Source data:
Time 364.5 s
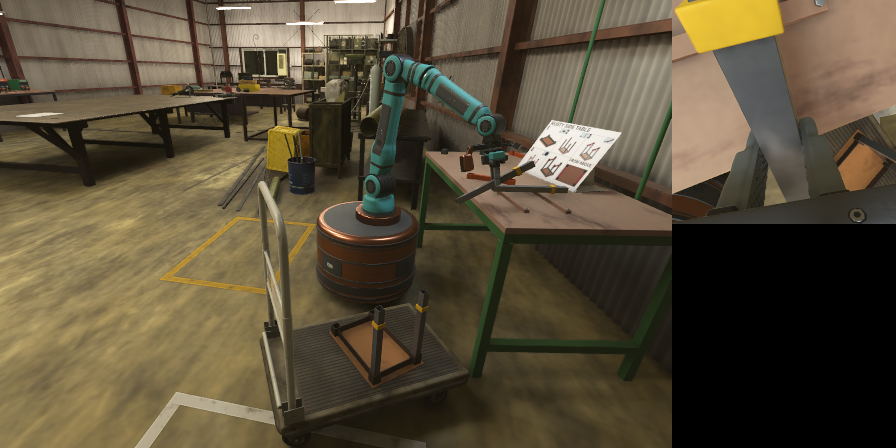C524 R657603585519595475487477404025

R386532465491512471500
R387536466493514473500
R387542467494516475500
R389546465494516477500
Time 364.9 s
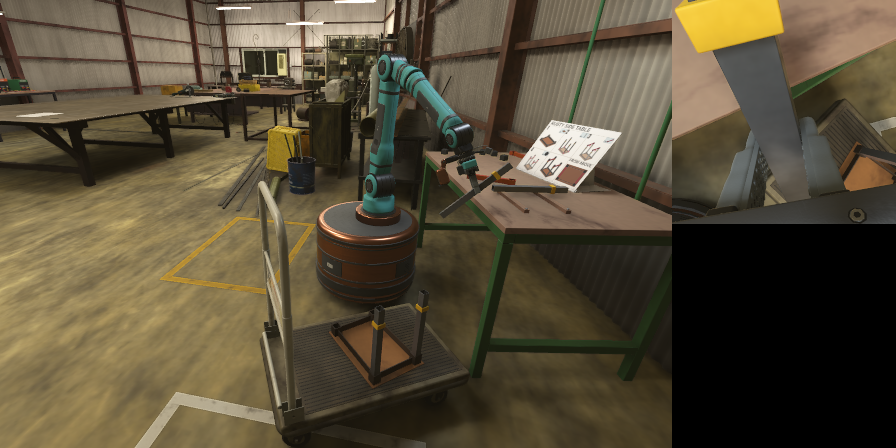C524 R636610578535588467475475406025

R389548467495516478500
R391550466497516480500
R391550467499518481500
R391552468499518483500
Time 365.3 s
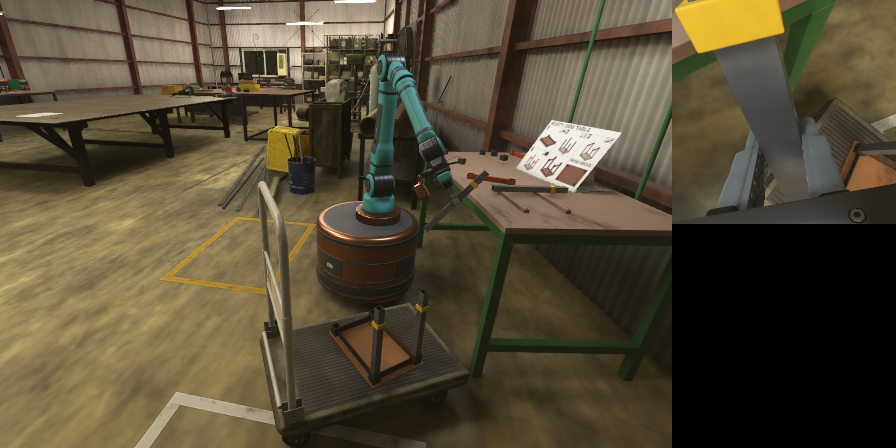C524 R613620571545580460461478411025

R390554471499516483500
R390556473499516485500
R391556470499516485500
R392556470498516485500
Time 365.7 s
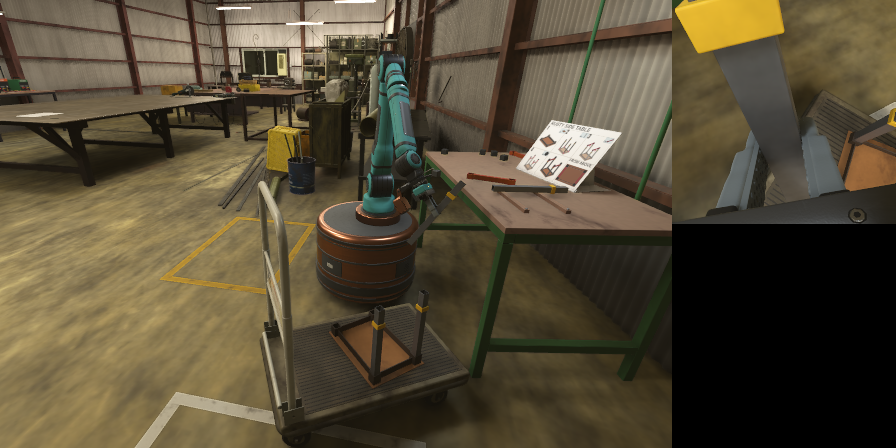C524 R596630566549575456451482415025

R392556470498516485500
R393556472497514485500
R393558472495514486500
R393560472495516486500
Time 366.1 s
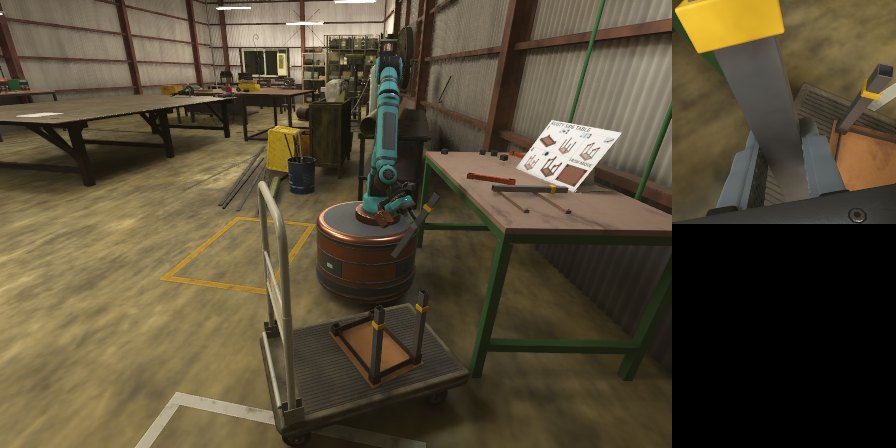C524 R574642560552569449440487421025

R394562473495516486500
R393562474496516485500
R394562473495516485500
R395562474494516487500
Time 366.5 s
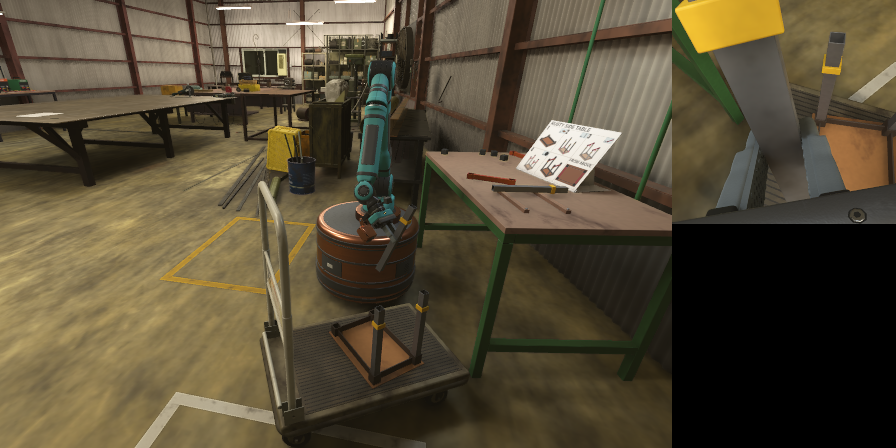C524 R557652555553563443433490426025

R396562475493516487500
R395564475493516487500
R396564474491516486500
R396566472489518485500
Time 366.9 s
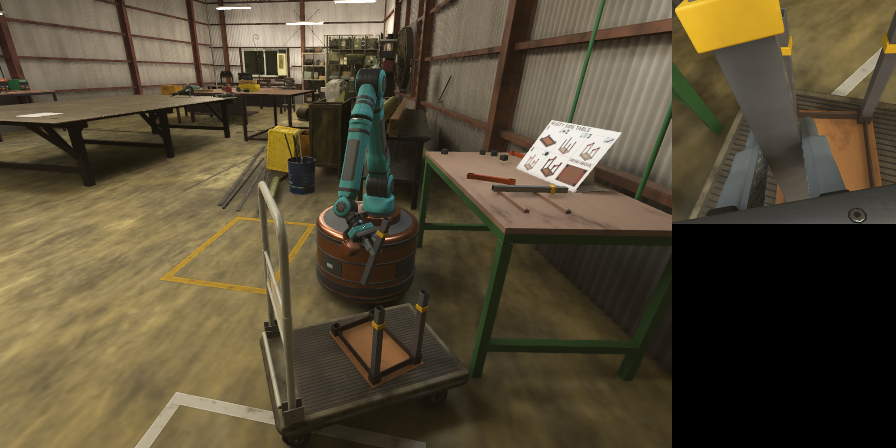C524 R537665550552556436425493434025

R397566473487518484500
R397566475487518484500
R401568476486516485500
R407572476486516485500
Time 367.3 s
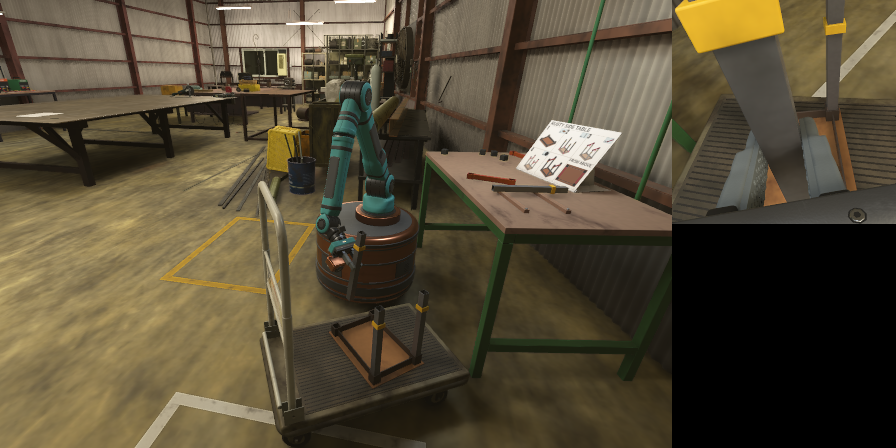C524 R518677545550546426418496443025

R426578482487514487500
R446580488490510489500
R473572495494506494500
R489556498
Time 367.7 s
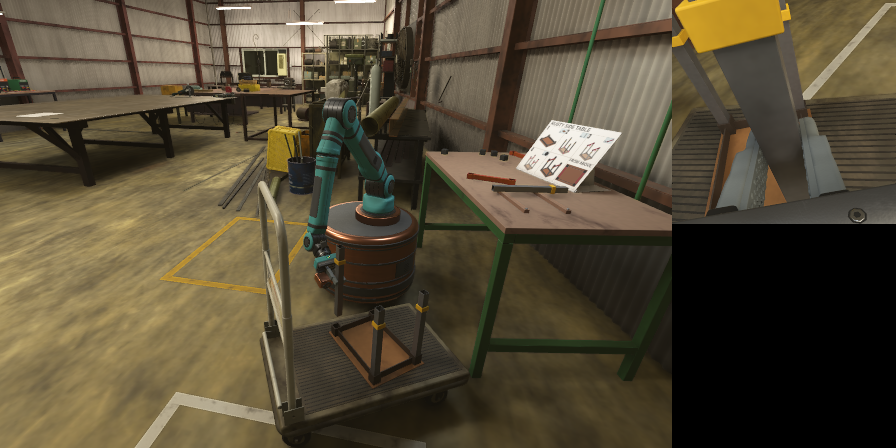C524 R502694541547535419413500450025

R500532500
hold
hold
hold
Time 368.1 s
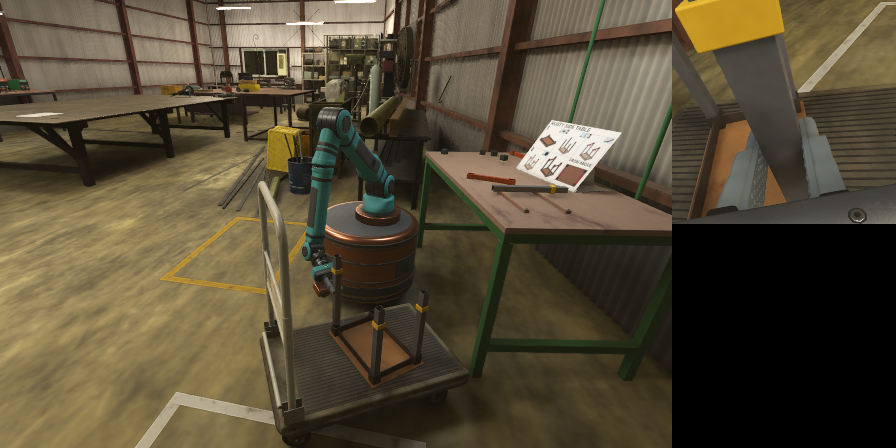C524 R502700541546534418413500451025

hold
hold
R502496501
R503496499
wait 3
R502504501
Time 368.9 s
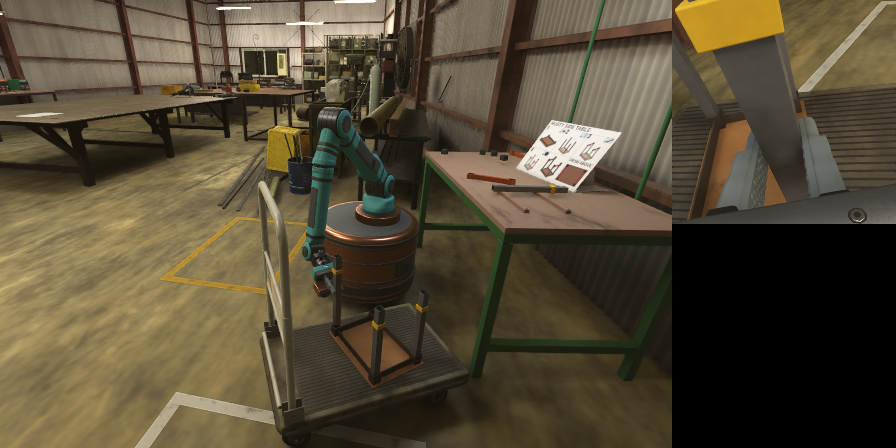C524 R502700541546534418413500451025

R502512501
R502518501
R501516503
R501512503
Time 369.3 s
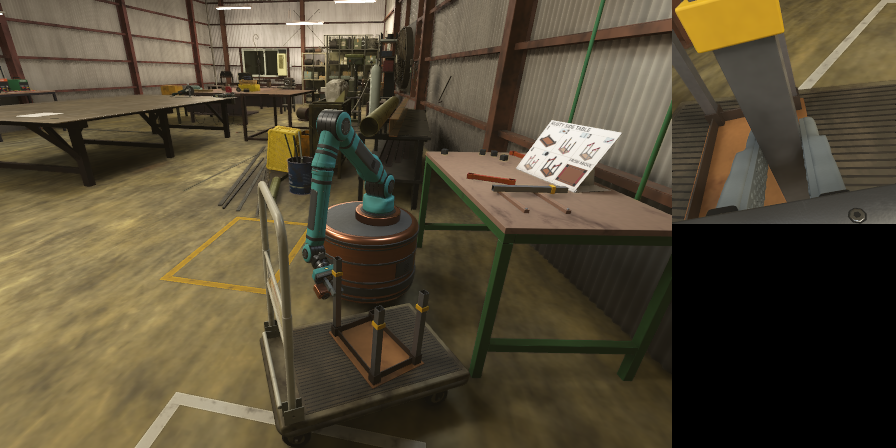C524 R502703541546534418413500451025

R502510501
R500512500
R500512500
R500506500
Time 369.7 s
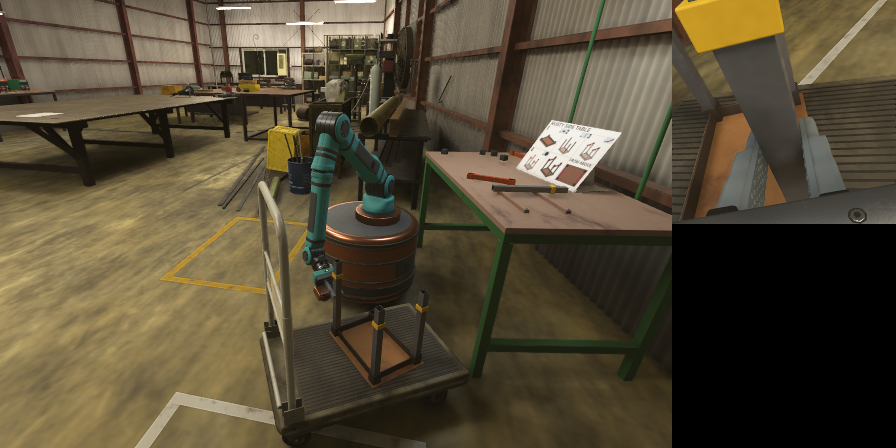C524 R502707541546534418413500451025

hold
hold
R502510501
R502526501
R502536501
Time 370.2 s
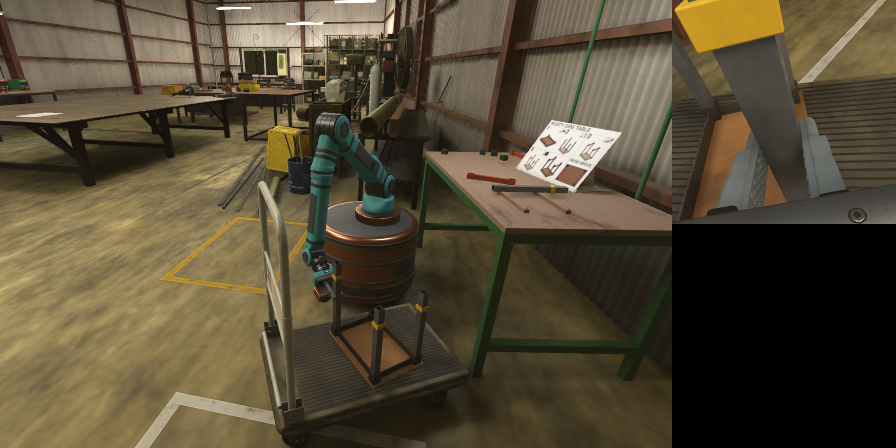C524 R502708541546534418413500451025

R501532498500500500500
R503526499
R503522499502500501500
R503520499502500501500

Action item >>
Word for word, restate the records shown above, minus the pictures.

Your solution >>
Time 364.5 s
C524 R657603585519595475487477404025

R386532465491512471500
R387536466493514473500
R387542467494516475500
R389546465494516477500
Time 364.9 s
C524 R636610578535588467475475406025

R389548467495516478500
R391550466497516480500
R391550467499518481500
R391552468499518483500
Time 365.3 s
C524 R613620571545580460461478411025

R390554471499516483500
R390556473499516485500
R391556470499516485500
R392556470498516485500
Time 365.7 s
C524 R596630566549575456451482415025

R392556470498516485500
R393556472497514485500
R393558472495514486500
R393560472495516486500
Time 366.1 s
C524 R574642560552569449440487421025

R394562473495516486500
R393562474496516485500
R394562473495516485500
R395562474494516487500
Time 366.5 s
C524 R557652555553563443433490426025

R396562475493516487500
R395564475493516487500
R396564474491516486500
R396566472489518485500
Time 366.9 s
C524 R537665550552556436425493434025

R397566473487518484500
R397566475487518484500
R401568476486516485500
R407572476486516485500
Time 367.3 s
C524 R518677545550546426418496443025

R426578482487514487500
R446580488490510489500
R473572495494506494500
R489556498
Time 367.7 s
C524 R502694541547535419413500450025

R500532500
hold
hold
hold
Time 368.1 s
C524 R502700541546534418413500451025

hold
hold
R502496501
R503496499
wait 3
R502504501
Time 368.9 s
C524 R502700541546534418413500451025

R502512501
R502518501
R501516503
R501512503
Time 369.3 s
C524 R502703541546534418413500451025

R502510501
R500512500
R500512500
R500506500
Time 369.7 s
C524 R502707541546534418413500451025

hold
hold
R502510501
R502526501
R502536501
Time 370.2 s
C524 R502708541546534418413500451025

R501532498500500500500
R503526499
R503522499502500501500
R503520499502500501500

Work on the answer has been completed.